Inaugurato l'anno giudiziario. In corso sei inchieste riconducibili a Mafia Capitale

Un miliardo e 300 milioni di euro. E' il costo della corruzione a Roma e nel Lazio. I dati li ha resi noti la Corte dei Conti e sono stati diffusi oggi in occasione dell’apertura dell’anno giudiziario. I numeri sono allarmanti e testimoniano quanto la criminalità sia parte del sistema amministrativo e politico. Esempio eclatante sono le sei inchieste riconducibili alla questione di Mafia Capitale: i danni non sono circoscritti solo a quelli ovvi legati al vulnus erariale, ma anche al danno, assai più amaro, di immagine per la città.
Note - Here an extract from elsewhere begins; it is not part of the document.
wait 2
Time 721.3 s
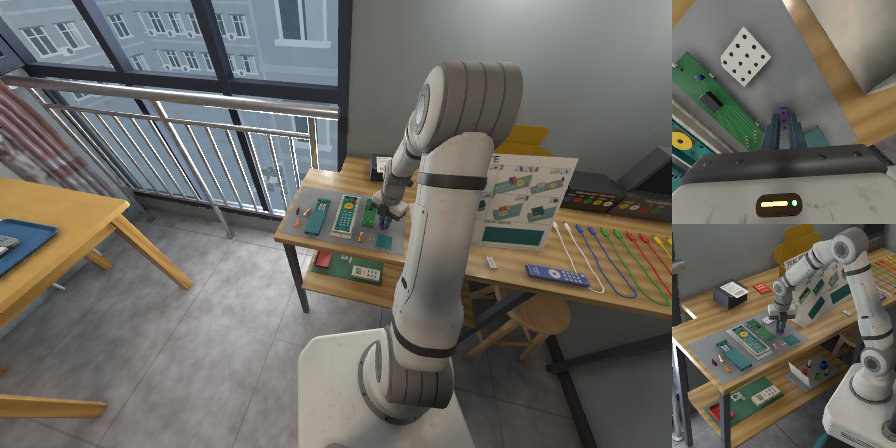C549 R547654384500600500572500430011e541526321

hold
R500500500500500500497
Ma Roma è anche la Capitale delle opere pubbliche mai terminate. Sono decine e decine i fascicoli aperti per presunto danno alle casse dello Stato, dove hanno trovato spazio illecità di ogni tipo. Anche qui non è stato difficile, per il procuratore del Lazio de Dominicis, trovare esempi noti a tutti: il progetto della nuvola di Massimiliano Fuksas e la linea C della metropolitana. Di danno in danno, la Corte dei Conti ha anche calcolato il presunto danno derivante dall’illegittima gestione delle assunzioni in Atac: in questo caso la cifra si aggira attorno ai 15 milioni di euro. 8 milioni, invece, per le assunzioni in Ama. Soldi che, in parte, tornano indietro all’erario. Il presidente regionale della Corte Ivan De Musso, ha reso noto che nel 2014 l’istituzione contabile ha emesso sentenze di condanna per oltre 80 milioni di euro.